阎铭阳面无表情地盯着肩上那只黝黑的大手,然后冷冷地拍开他。
「别碰我!」
「又不是娘们……」卢武衫悻悻然地收回手掌,继续带领他走往工作的地方。「对了!听说你是阎王岛的人?」
「嗯。」阎铭阳冷漠地浏览着壁上的冰雕,一副不想谈下去的模样。此处连墙壁上的雕刻都有了,他看不出还有哪里不完善?

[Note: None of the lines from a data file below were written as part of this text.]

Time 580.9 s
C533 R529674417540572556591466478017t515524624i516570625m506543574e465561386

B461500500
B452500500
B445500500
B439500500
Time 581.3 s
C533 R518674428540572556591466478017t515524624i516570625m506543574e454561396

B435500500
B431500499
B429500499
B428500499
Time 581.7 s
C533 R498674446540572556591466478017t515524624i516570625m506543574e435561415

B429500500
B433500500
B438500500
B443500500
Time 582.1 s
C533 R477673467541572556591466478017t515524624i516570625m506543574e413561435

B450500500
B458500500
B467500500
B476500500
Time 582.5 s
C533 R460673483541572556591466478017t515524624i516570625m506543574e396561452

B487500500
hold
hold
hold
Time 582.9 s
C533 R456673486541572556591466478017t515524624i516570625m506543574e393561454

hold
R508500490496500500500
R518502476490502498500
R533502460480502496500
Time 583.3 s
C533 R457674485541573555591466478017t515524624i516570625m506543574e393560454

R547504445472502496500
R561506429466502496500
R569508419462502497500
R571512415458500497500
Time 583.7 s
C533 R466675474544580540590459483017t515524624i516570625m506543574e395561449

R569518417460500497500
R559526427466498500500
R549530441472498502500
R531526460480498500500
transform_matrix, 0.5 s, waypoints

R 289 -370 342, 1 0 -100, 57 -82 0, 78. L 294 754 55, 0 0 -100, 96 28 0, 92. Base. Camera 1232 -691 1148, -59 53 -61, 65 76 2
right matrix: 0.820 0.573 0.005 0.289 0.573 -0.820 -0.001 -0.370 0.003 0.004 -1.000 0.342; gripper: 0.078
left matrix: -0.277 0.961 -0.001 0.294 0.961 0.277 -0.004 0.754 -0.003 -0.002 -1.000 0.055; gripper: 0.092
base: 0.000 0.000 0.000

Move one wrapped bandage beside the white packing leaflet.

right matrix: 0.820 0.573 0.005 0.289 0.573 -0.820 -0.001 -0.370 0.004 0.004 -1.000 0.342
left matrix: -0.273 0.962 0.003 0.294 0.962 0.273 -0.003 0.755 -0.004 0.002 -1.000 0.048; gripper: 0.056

卢武衫是个一根肠子通到底的武人,当然没有听出阎铭阳话里的意兴阑珊,他径自兴致勃勃地问下去。「那你打算盘的本领一定很高强?」
「普通。」阎铭阳的反应十分冷淡。
卢武衫这时才发觉他聊天的兴致不高,只好搔了搔胡子,一脸惋惜地道:「唉,可惜了。」
「可惜什么?」
卢武衫见四下无人,悄悄地向他抱怨。「你都不晓得昱昱那丫头算帐的工夫有多烂,她才接掌寒月宫一年多而已,我们就快断粮了。」更别提他已经快半年没有酒喝了,简直憋死他了!
断粮?未免说得太夸张了吧!阎铭阳不予置评地挑了挑俊眉。
「如果你肯教一下昱昱那丫头怎么打算盘,我们今后就不会饿肚子了。」既然是有求于人,卢武衫此时的脸色可以说得上是和蔼可亲。
「光是学会打算盘,是挽救不了寒月宫的颓势。」阎铭阳难得中肯地说了一大串话。
不过,看到这里的摆设都那么陈旧,不禁叫人打从心里感到好笑和同情,寒月宫好歹也是名震江湖的神秘门派,怎么会穷得跟破庙里的老鼠一样呢?
「怎么说?」卢武衫活了大半辈子从来没有为银两烦恼过,直到这一年他才体会到金钱的重要性。
「算盘打得再精,也只能算是治标不治本,你们应该另辟财源才对。」阎铭阳见他们可怜,又多说了几句话。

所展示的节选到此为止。